The boy knows the rhythm of the rails by heart. From the narrow lanes of his small hometown to the vast platforms of New Delhi, the 1600-kilometre journey has become a familiar passage, not of adventure, but of necessity. His parents carry medicines instead of souvenirs and hope instead of rest.
He got diagnosed with cystic fibrosis, a disease that doesn’t show on the outside but quietly reshapes childhood, after repeated hospital admissions at just one year of age, when every cough seemed to linger and every infection took longer to heal. What began as routine visits soon turned into an endless cycle of tests, treatments, and careful routines. Since then, his life has been measured in hospital corridors, airway clearance sessions, and the soft hum of nebulisers that fill his evenings.
His days are punctuated by coughing fits, breathing treatments, and enzyme capsules that accompany every meal. School attendance is irregular, and lessons often arrive through notes sent by friends. On better days, he watches cricket matches from the sidelines, his lungs not quite keeping up with his heart’s enthusiasm. Some classmates keep a cautious distance; afraid his cough might be contagious. His mother has learned to read the smallest change in his breathing; she knows that a simple cold could mean another hospital stay, another journey, another night without sleep.
Cystic fibrosis (CF) is a chronic, inherited multisystem disorder caused by mutations in the CFTR gene. This defect makes mucus thick and sticky, leading to lung infections, digestive problems, and nutritional deficiencies. Over time, it affects every system in the body. Despite advances such as CFTR modulators, a class of precision drugs that correct the underlying protein defect, access remains limited in many parts of the world, including India. Children continue to live with symptoms that affect not just the lungs but their overall quality of life.
While medicine has advanced dramatically, CF reminds us that longevity alone is not enough, living well matters too. That’s where palliative care enters the story.

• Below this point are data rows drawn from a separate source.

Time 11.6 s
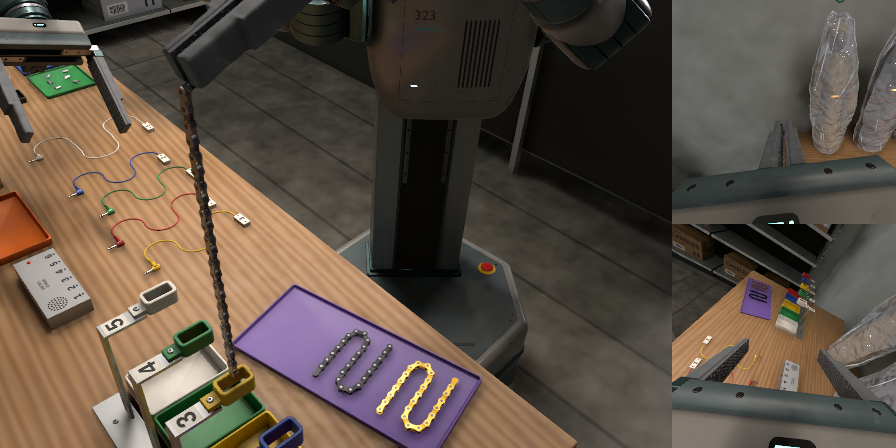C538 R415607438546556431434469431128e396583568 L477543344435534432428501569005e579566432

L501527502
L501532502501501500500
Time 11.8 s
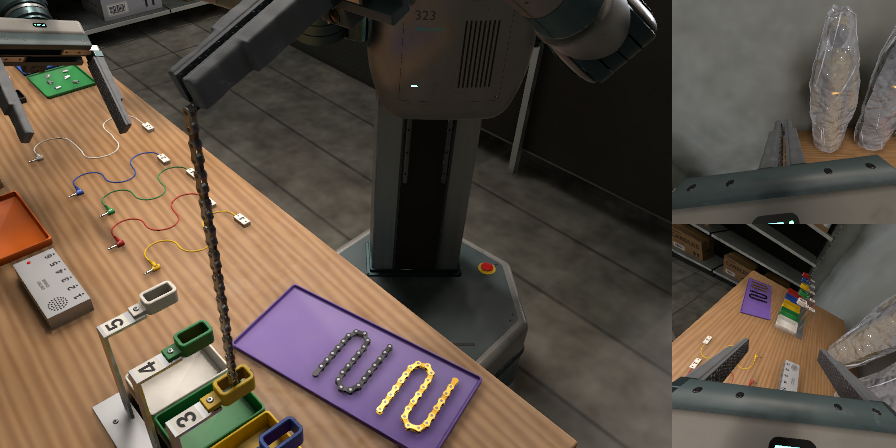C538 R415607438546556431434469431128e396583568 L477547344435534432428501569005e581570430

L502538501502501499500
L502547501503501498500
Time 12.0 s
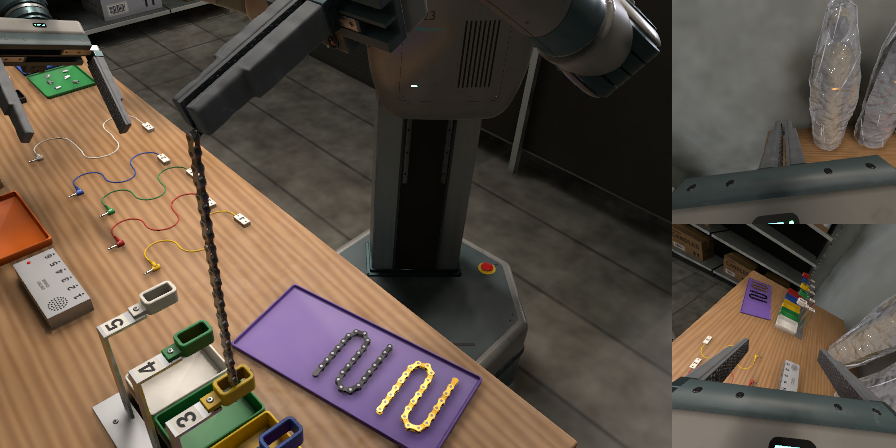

Palliative care is often misunderstood as end-of-life care. In truth, it begins at diagnosis and continues alongside disease-directed treatment. It aims to relieve symptoms, support families emotionally, and address the social and spiritual challenges of living with chronic illness. In cystic fibrosis, where fatigue, breathlessness, pain, anxiety, and sleep disturbance are constant companions, palliative care acts as the steadying hand that helps children and parents cope with uncertainty.

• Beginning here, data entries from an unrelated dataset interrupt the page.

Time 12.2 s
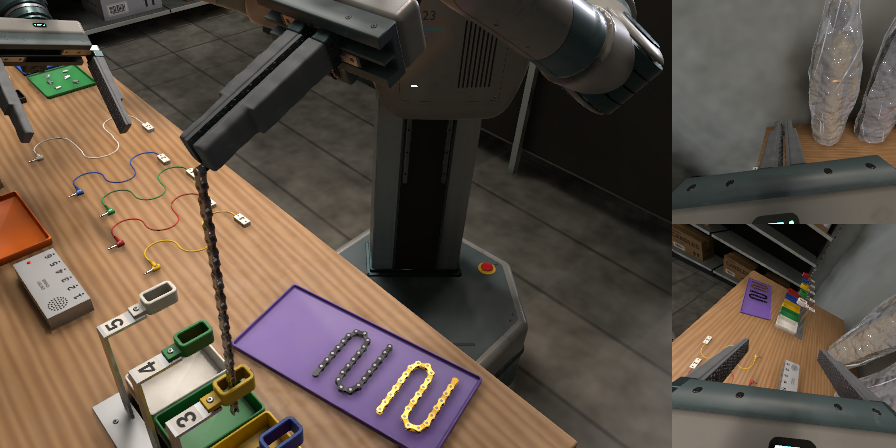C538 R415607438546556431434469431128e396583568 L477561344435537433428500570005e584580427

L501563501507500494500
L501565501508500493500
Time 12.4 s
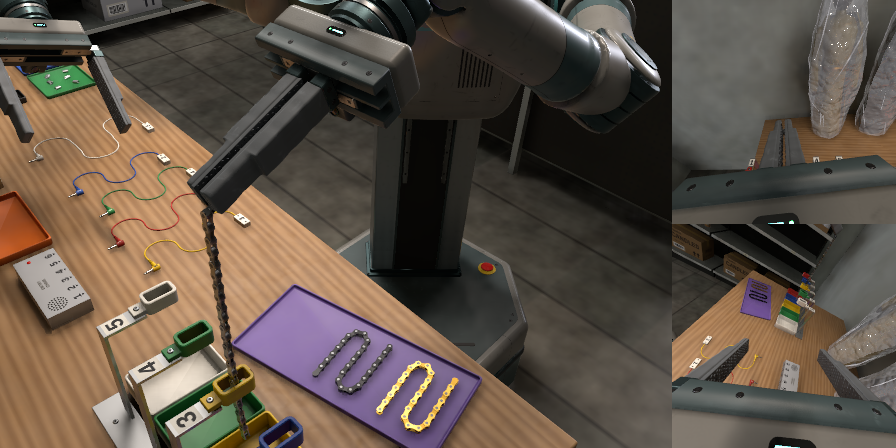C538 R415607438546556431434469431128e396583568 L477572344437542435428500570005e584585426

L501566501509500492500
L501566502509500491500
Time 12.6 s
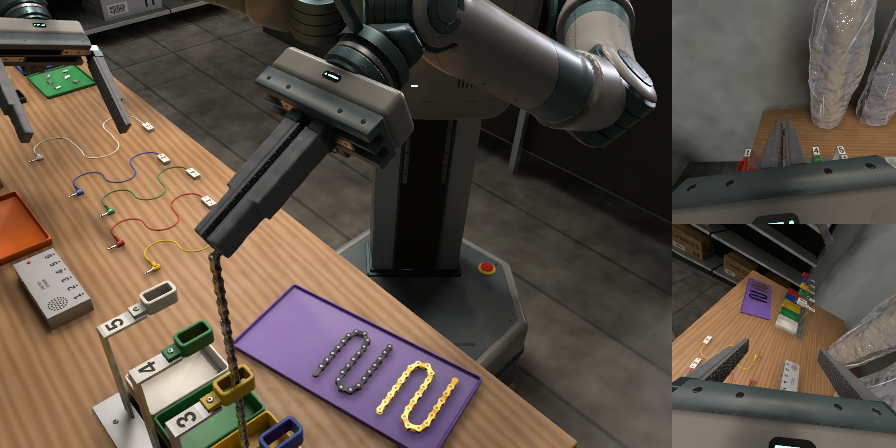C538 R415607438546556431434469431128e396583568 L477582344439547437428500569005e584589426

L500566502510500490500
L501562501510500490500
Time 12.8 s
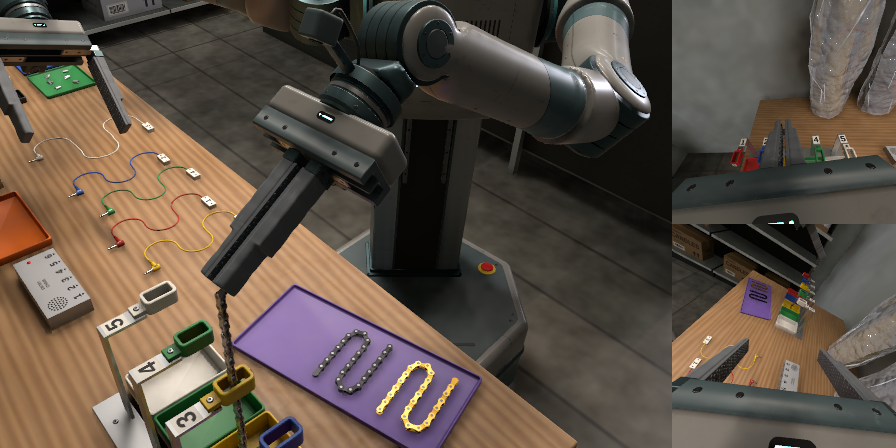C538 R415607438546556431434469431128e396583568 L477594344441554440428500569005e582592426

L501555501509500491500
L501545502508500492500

Globally, the field has begun to recognise this. The Cystic Fibrosis Foundation in the United States now recommends that palliative care be integrated into routine CF management, not as a last resort but as an essential layer of support. When palliative care teams work alongside CF clinicians, patients experience better symptom control, fewer hospital admissions, and greater emotional well-being.
For children, the benefits go beyond medicine: improved school attendance, confidence in social interactions, and relief from the silent burden of chronic illness. For families, it provides guidance through complex decisions, prognosis, hospitalisation, or comfort-focused care at home.
In India, however, paediatric palliative care is still an emerging field. Services are concentrated in tertiary cancer hospitals, and children with non-oncological diseases like CF often fall through the cracks. Families travel long distances, as the boy from West Bengal does, to access specialised care. Awareness among clinicians is improving, but infrastructure, trained workforce, and community support remain limited.
As part of the Children’s Palliative Care Leadership Program, at the Department of Palliative Medicine, AIIMS New Delhi, efforts are underway to integrate palliative care into the routine management of children with cystic fibrosis in India. This approach encourages paediatric teams to adopt a more holistic view of care, supporting physical comfort, emotional wellbeing, family resilience, and overall quality of life. It also means recognising children not merely as patients but as growing individuals with dreams, frustrations, and voices that deserve to be heard.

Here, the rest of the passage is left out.